A visual reply to Congress leader Mani Shankar Iyer teasing Modi as ‘chaiwallah’ during poll campaign: Dr Manmohan Singh selling tea after Congress defeat. In the same vein, Aam Aadmi Party’s Arvind Kejriwal selling brooms.

Now, memes. Parents take note: When you force your child into a profession against his interest/wish, the result will be Rahul Gandhi. Such punchers are galore with one liners showing Rahul as a baby. One of the best in this category is that of Amul whose ad campaigns have been topical and contemporary for decades. The poster shows the big boy Rahul biting a slice of cheese and the caption reads: The Taste Waste of India.

If voters had taken vengeance on Congress through ballot, media persons and others with a bent of creativity have added spice to a lively poll campaign to tickle our funny bone. Some leaders, for some strange reason, fit the witty frame in imaginative hands. An example is Bihar’s Lalu Prasad Yadav, a favourite with cartoonists. On his fodder scam, he was depicted as sitting in front of a heap of grass as emaciated cows and buffaloes were looking at him wistfully.
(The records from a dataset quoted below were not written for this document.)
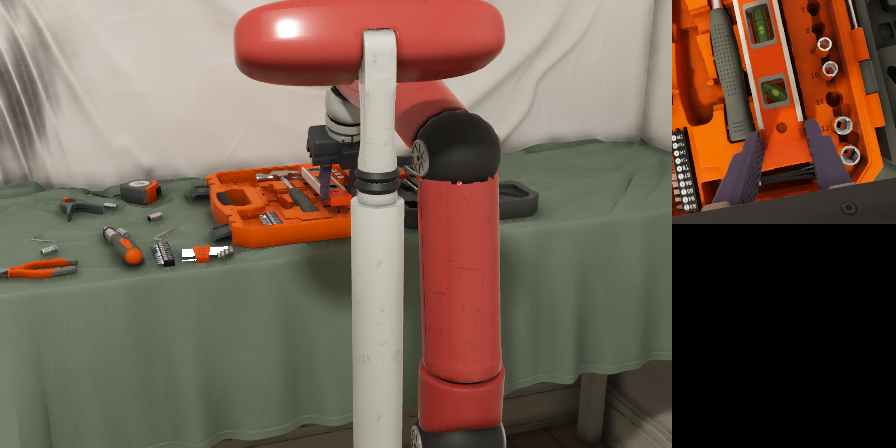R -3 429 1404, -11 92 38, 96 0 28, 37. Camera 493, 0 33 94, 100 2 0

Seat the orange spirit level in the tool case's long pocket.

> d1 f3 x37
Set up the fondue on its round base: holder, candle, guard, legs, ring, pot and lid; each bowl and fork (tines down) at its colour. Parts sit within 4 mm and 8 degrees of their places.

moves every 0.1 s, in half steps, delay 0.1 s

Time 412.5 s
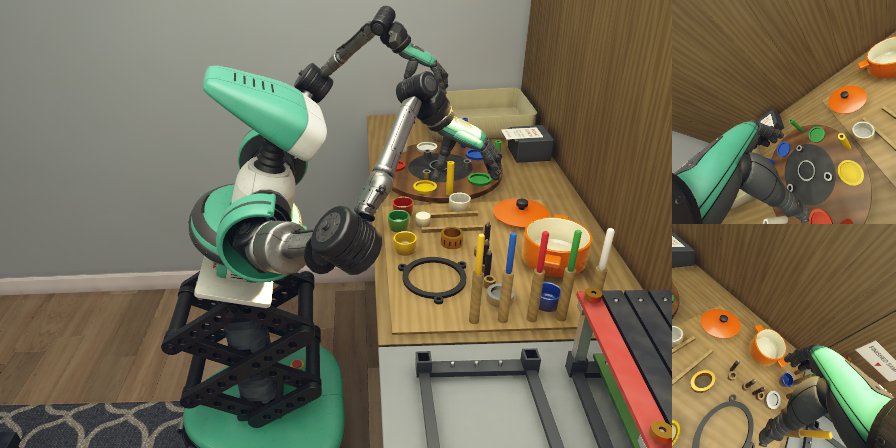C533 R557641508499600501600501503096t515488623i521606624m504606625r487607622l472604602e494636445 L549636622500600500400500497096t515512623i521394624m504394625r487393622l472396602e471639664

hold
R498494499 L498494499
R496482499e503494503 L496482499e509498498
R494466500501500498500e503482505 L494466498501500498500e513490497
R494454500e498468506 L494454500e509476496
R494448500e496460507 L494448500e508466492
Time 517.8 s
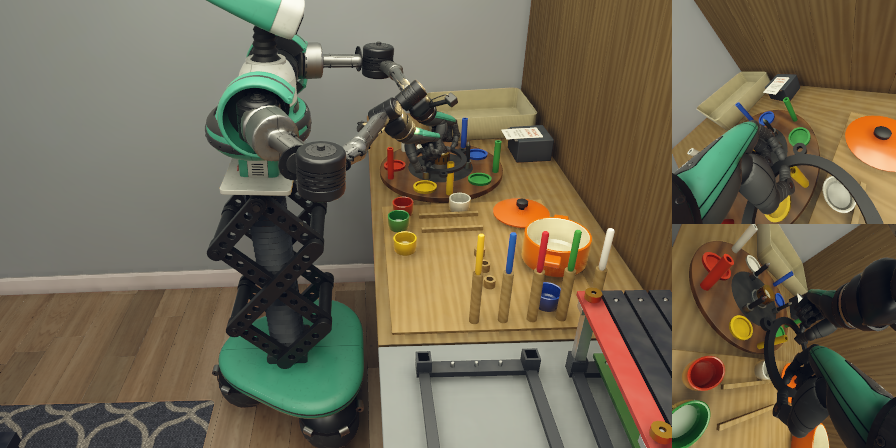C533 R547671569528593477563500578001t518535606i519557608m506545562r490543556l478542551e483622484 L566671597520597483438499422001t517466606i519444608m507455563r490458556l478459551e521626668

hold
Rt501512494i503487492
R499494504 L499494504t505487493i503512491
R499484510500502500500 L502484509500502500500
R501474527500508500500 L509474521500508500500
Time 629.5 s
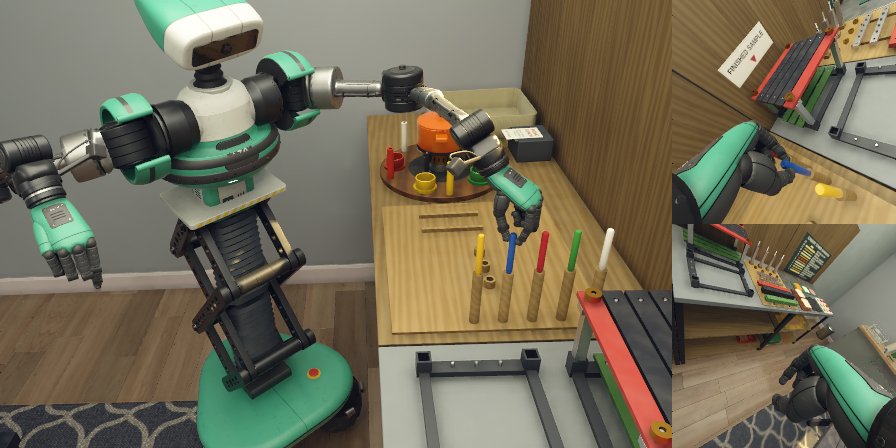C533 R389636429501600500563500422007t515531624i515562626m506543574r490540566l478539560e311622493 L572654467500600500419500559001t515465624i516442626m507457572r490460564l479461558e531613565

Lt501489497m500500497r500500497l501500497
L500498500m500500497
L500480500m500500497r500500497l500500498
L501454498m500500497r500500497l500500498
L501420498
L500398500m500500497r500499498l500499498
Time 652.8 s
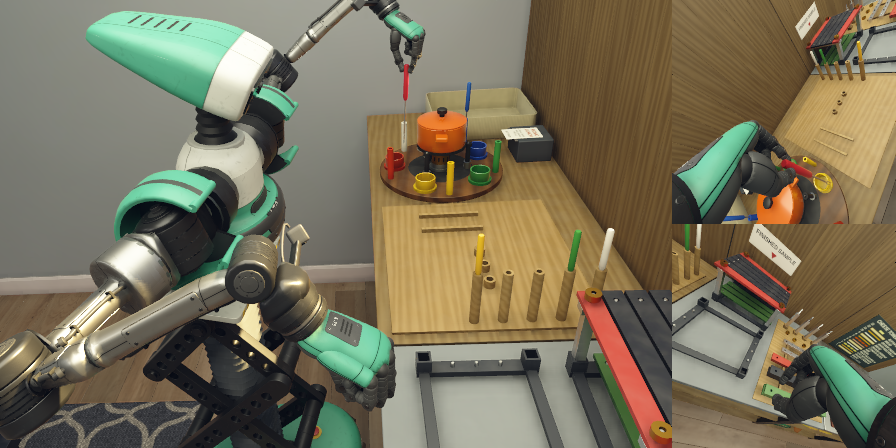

The public has had its share of fun with BJP and its leaders but it is not as acerbic as in the case of Congress. The saffron party and its parivar has been shown in a more positive light, leading to the belief that tech-savvy youth brigades of that party have deliberately painted the overall party picture rosy (or saffron).

For example, Modi emerging out of a lotus flower. Both have religious connotations. Lotus is the BJP symbol as well as the seat of Hindu Goddess Lakshmi and her consort is Vishnu. What it conveys is anybody’s guess. Pantomime shows on YouTube give viewers a visual treat with BJP top brass dancing to popular Hindi beats.Modi is not spared, of course, in creating an Indian Uncle Sam. A poster designed on the lines of KFC with its mascot Colonel Sanders replaced by Modi and the blurb says, “Coming soon to Gujarat.

100 % Jain KFC. Khakra Fafda Chakli (Gujarati delicacies).

What has made the post-poll scene more interesting is the people’s participation in a jest way for plenty of laughs. More heartening is the way recipients of these messages enjoy the humour generated at the expense of mostly Congress leaders. Nevertheless, the digital world’s banter is the real celebration of our democratic process. If political leaders, in defeat or in victory, in legislatures or outside of them, treat each other with less rancor and in a more light-hearted manner, they will help spread joie de vivre.

PS: Nearer home, YSR Congress Party chief Jaganmohan Reddy is planning to launch a return Odaarpu Yatra where people will comfort him until next Andhra Pradesh elections. (WhatsApp).